Brennan moved on to the teeth.
“This shows the lingual, or tongue side of the upper dental arcade. Note the cracked first molar and the dark areas on that tooth and the one beside it. The discoloration was caused by heat when the gun discharged.”
The fourth image showed a hole in the crown of the skull.
“That defect was created when the bullet left Massee’s head. Note that the exit point is high on the crown.”
Tight shot.
“Note that the edges of the defect are beveled on the skull’s outer surface. That means the defect is an exit hole.”
Brennan leaned back. Gestured at the screen.
“The pattern is consistent with trauma resulting from a self-inflicted gunshot wound.”
“Or someone shoved a gun in Massee’s mouth and pulled the trigger.” Luong, playing devil’s advocate.
“Doubtful. The bullet trajectory was straight up and out the top, so Massee’s head wasn’t moving. Also, there were powder burns on his right hand and no drugs in his system.”
“Why is the lack of drugs significant?”
“Massee was a big guy. Hard to stick a muzzle in a big guy’s mouth if he doesn’t want it there.”
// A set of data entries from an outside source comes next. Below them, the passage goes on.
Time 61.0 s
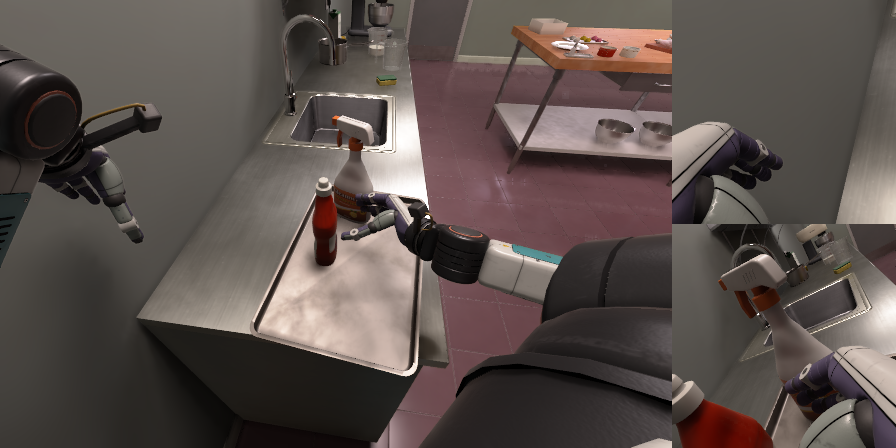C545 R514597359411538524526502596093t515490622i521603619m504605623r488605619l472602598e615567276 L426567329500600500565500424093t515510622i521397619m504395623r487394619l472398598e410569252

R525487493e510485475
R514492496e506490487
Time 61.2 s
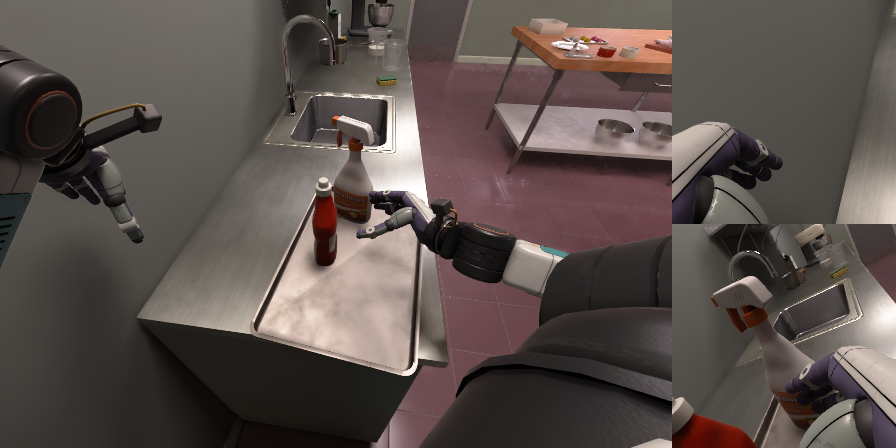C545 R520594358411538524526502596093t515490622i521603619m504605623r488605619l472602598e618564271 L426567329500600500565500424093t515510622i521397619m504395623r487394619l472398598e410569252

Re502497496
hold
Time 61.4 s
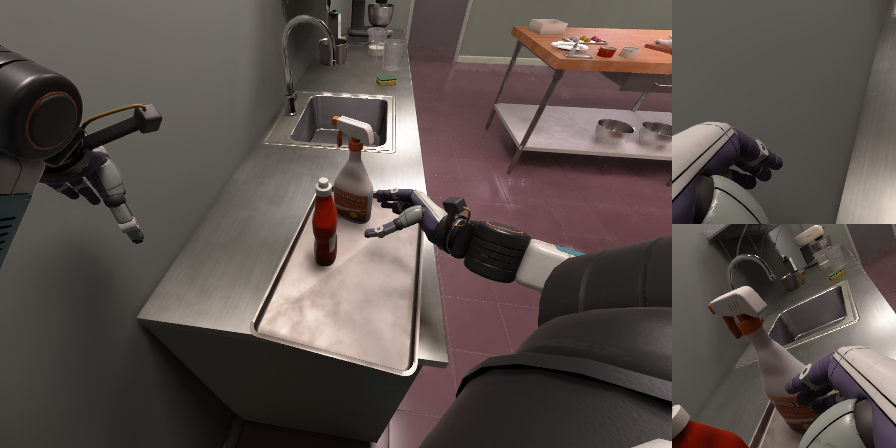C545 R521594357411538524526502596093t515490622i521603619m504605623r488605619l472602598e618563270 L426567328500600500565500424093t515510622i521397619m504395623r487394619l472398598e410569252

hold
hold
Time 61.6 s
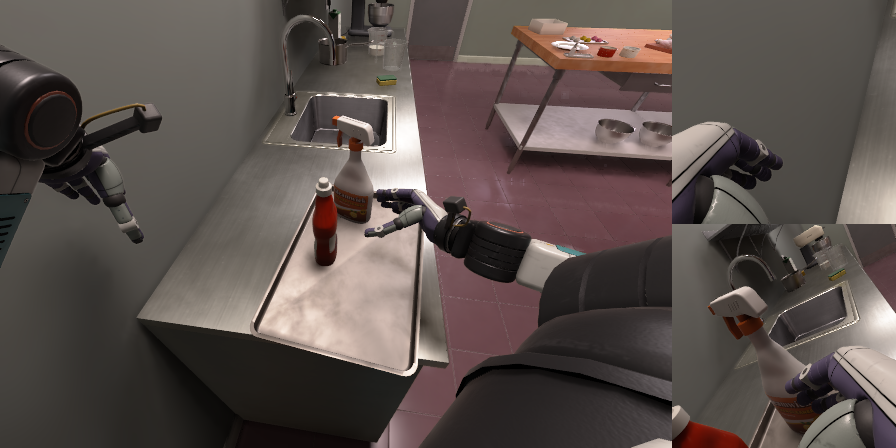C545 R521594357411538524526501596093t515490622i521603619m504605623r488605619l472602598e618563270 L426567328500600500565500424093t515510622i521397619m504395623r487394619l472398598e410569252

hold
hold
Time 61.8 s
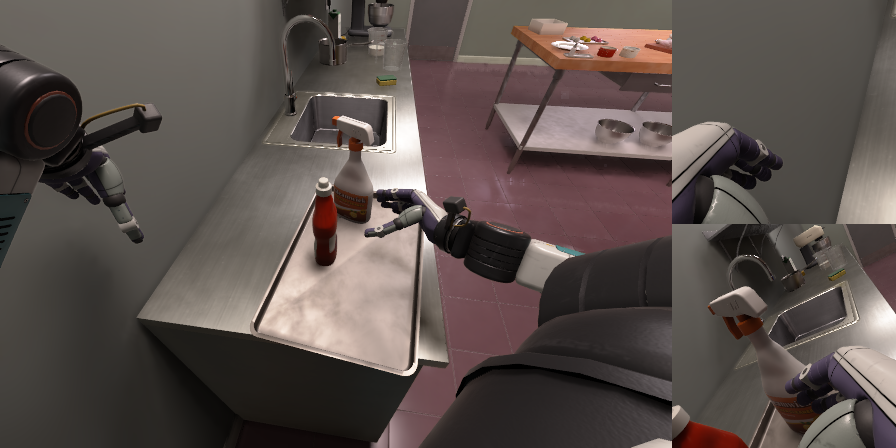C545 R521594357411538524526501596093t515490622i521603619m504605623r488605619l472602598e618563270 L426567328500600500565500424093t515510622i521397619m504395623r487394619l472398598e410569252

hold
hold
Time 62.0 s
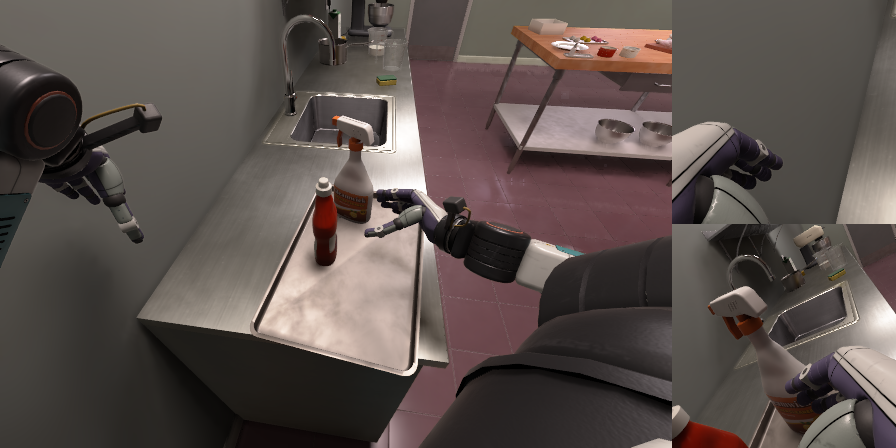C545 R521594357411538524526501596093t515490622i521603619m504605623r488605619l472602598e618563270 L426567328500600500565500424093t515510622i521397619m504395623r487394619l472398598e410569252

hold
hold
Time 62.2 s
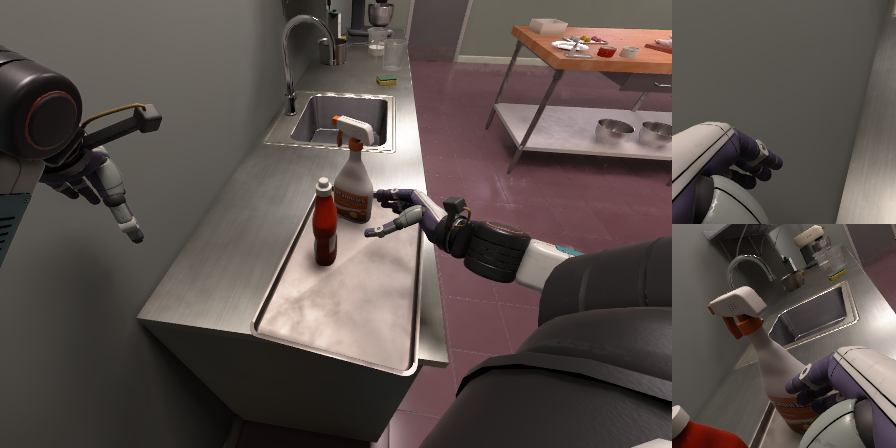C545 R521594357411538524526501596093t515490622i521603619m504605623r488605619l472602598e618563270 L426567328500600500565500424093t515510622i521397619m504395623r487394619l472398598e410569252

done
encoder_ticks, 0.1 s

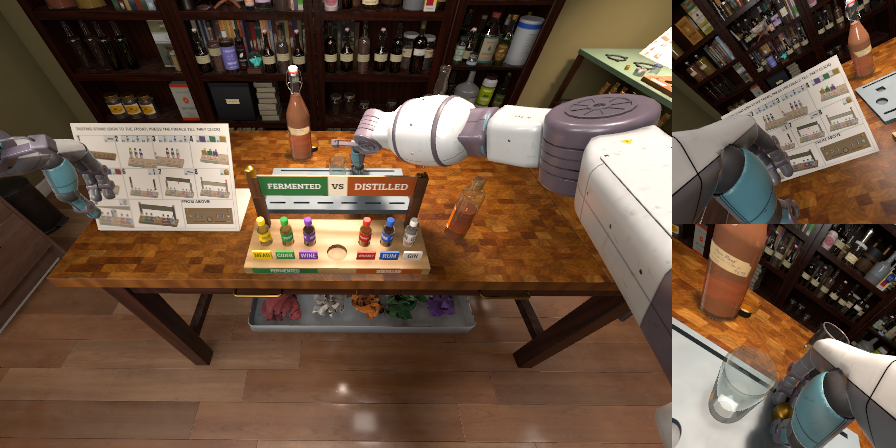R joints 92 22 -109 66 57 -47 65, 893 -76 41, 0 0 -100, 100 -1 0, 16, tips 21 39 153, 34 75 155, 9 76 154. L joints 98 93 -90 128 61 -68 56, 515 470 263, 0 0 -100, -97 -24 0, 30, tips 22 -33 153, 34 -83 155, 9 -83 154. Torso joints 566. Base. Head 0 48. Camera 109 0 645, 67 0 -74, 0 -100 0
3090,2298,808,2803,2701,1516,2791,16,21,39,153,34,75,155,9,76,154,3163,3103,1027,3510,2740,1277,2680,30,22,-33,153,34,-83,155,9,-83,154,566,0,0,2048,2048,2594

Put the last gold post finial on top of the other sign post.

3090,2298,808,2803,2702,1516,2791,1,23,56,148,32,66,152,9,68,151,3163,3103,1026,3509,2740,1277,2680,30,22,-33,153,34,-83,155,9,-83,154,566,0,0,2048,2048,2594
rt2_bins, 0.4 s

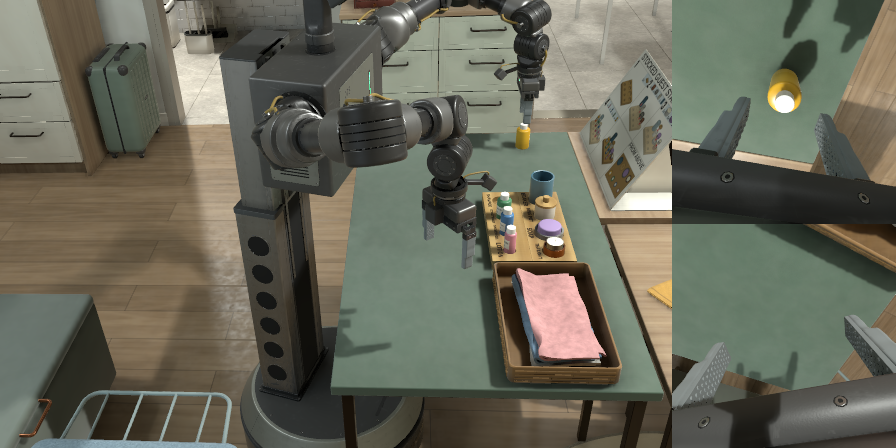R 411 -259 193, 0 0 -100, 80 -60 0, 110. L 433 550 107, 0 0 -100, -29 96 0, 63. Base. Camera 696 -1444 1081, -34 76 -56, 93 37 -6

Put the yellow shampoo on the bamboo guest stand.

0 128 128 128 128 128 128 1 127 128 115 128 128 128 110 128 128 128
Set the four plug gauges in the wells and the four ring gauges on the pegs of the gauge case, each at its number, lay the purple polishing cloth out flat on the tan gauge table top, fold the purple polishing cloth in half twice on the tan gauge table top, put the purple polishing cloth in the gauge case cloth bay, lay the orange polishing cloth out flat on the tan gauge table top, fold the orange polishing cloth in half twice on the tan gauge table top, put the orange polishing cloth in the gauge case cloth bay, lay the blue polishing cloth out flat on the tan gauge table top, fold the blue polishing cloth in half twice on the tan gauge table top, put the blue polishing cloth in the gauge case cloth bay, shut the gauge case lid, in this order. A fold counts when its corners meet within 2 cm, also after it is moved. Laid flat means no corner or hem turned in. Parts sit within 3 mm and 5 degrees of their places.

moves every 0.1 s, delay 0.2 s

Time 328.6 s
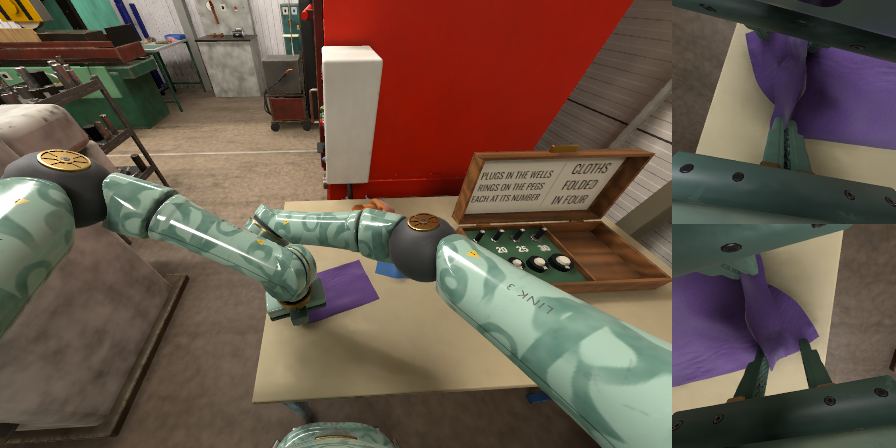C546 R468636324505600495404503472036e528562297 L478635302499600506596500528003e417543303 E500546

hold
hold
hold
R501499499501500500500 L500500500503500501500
“Which I suspect he did not.” Luong flipped a page. “So your opinion corroborated the original coroner’s report.”
“Yes.”
“The brother wasn’t happy.”
“No.”
“What does all this have to do with Yeow?”
“According to Dupreau and Szewczk, Yeow was working on a story that would prove my analysis was flawed. That I was either inept or bribed.”
“So you killed him to save your reputation.”
“That’s their theory.”
Luong thought about that.
Then, “Why were your prints on the plastic bag?”
“I have no idea.”
WEDNESDAY, FEBRUARY 22, 1830 EST
JACK REACHER WALKED OUT OF the Baltimore bus depot into a world of frozen streets and dirty snow. The sun was weak and watery and very low in the sky. He headed toward it, west, down a wide street, on the traffic side of a high berm of plowed snow, with his thumb out. Every car passed him by. Which he expected. Hitching rides in town was hard. Especially Baltimore. He would do better when he got to the highway ramp. His goal was I-95 South, for however many hundreds of miles it took to get fifty degrees warmer. Maybe as far as Miami. Or all the way to Key West. He had been there before. Always had a good time. Except it was the end of the line. Which meant the only way to leave was to double back. Which he didn’t like. He preferred forward motion.